In concluding that the trial court should have granted Western’s motion for a directed verdict, the court relied on its previous decisions in Humble Oil and Refining Co. v. Pittman, 49 So. 2d 408 (Miss. 1950), and Kramer Service, Inc. v. Wilkins, 186 So. 625 (Miss. 1939), and observed:
The language of the court in the Pittman case deserves our attention. In that case it was said:
Against this expert testimony there is left only the circumstance that soon after the charges were fired some disturbance of the well appeared. This may of course have had a causal connection with the explosions. There is plausible ground for lay witnesses so to suspect. Yet verdicts may not rest upon suspicion or conjecture. In its last analysis the circumstantial evidence adduced to support the verdict is the theory post hoc ergo propter hoc. This basis has never of itself been held substantial enough upon which to erect proximate causation. (Citing Kramer Service Co. v. Wilkins, 184 Miss. 483, 186 So. 625, 627 (1939).)
The Pittman case relied upon the Wilkins case, in which the court, speaking through Justice Griffith, said:
There is one heresy in the judicial forum which appears to be Hydra-headed, and although cut off again and again, has the characteristic of an endless removal. That heresy is that proof that a past event possibly happened, or that a certain result was possibly caused by a past event, is sufficient in probative force to take the question to a jury. Such was never the law in this state, and we are in accord with almost all of the other common-law states. . . . “Post hoc ergo propter hoc” is not sound as evidence or argument. Nor is it sufficient for a plaintiff seeking recovery for alleged negligence by an employer towards an employee to show a possibility that the injury complained of was caused by negligence. Possibilities will not sustain a verdict. It must have a better foundation.
This terse and expressive language had no such limited application as that it governed only in employer and employee cases, but is to be paraphrased as follows: It is not enough that negligence of one person and injury to another coexisted, but the injury must have been caused by the negligence. Post hoc ergo propter hoc is not sound as evidence or argument. Nor is it sufficient for a plaintiff, seeking recovery for alleged negligence by another toward the plaintiff, to show a possibility that the injury complained of was caused by negligence. Possibilities will not sustain a verdict. It must have a better foundation. (184 Miss, at 496, 497, 186 So. at 627.)

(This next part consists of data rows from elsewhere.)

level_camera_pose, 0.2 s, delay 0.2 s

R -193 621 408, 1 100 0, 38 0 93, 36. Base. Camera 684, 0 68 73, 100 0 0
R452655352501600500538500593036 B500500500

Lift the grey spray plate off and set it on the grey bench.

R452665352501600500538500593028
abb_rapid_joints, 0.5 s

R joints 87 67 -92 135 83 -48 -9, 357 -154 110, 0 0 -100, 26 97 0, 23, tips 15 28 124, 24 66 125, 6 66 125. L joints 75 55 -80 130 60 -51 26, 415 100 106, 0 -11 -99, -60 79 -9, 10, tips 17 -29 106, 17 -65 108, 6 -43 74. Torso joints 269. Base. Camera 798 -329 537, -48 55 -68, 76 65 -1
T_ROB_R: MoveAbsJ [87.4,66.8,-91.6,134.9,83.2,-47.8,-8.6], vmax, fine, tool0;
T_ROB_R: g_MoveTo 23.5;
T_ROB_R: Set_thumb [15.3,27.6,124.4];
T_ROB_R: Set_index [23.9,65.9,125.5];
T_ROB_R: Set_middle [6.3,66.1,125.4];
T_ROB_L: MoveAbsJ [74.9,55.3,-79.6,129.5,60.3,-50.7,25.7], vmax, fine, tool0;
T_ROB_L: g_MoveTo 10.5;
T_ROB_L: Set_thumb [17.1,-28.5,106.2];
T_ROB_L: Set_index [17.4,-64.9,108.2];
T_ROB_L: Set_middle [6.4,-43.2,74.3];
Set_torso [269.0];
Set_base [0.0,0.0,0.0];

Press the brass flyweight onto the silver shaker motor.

Martin, 174 So. 2d at 714-15.
We find the Mississippi Court’s analysis in Martin and the precedents upon which Martin relies to be persuasive.
Proximate causation is an essential element for a cause of action in negligence. Clark v. Ridgeway, 323 Ark. 378, 914 S.W.2d 745 (1996). When a party cannot present proof on an essential element of his claim, the moving party is entitled to summary judgment as a matter of law. Sanders v. Banks, 309 Ark. 375, 830 S.W.2d 861 (1992). See also Bushong v. Garman Co., 311 Ark. 228, 843 S.W.2d 807 (1992). Although proximate causation is usually a question of fact for a jury, where reasonable minds cannot differ a question of law is presented for determination by the court. Cragar v. Jones, 280 Ark. 549, 660 S.W.2d 168 (1983). Appellants presented no evidence upon which fair-minded people could have concluded without speculation that the drilling of the gas well had any effect on their water well. Proximate causation cannot be based on mere coincidence. Therefore, we cannot say that the trial court erred in granting appellee’s motion for summary judgment. See, e.g., Caplener v. Bluebonnet Milling Co., 322 Ark. 751, 911 S.W.2d 586 (1995) (summary judgment affirmed where plaintiff failed to offer proof that the defendant’s feed caused the death of plaintiff’s ostriches); Continental Geophys. v. Adair, 243 Ark. 589, 420 S.W.2d 836 (1967) (holding that motion for a directed verdict should have been granted when no evidence was presented to show that the defendant’s seismographic detonations caused the damage to plaintiffs’ water wells).
Affirmed.
Pittman, Griffen, and Meads, JJ., agree. Stroud and Crabtree, JJ., dissent.We certified this case to the supreme court as one presenting a question in the law of torts. Ark. Sup. Ct R. l-2(a)(15). However, the court returned the case to us for decision.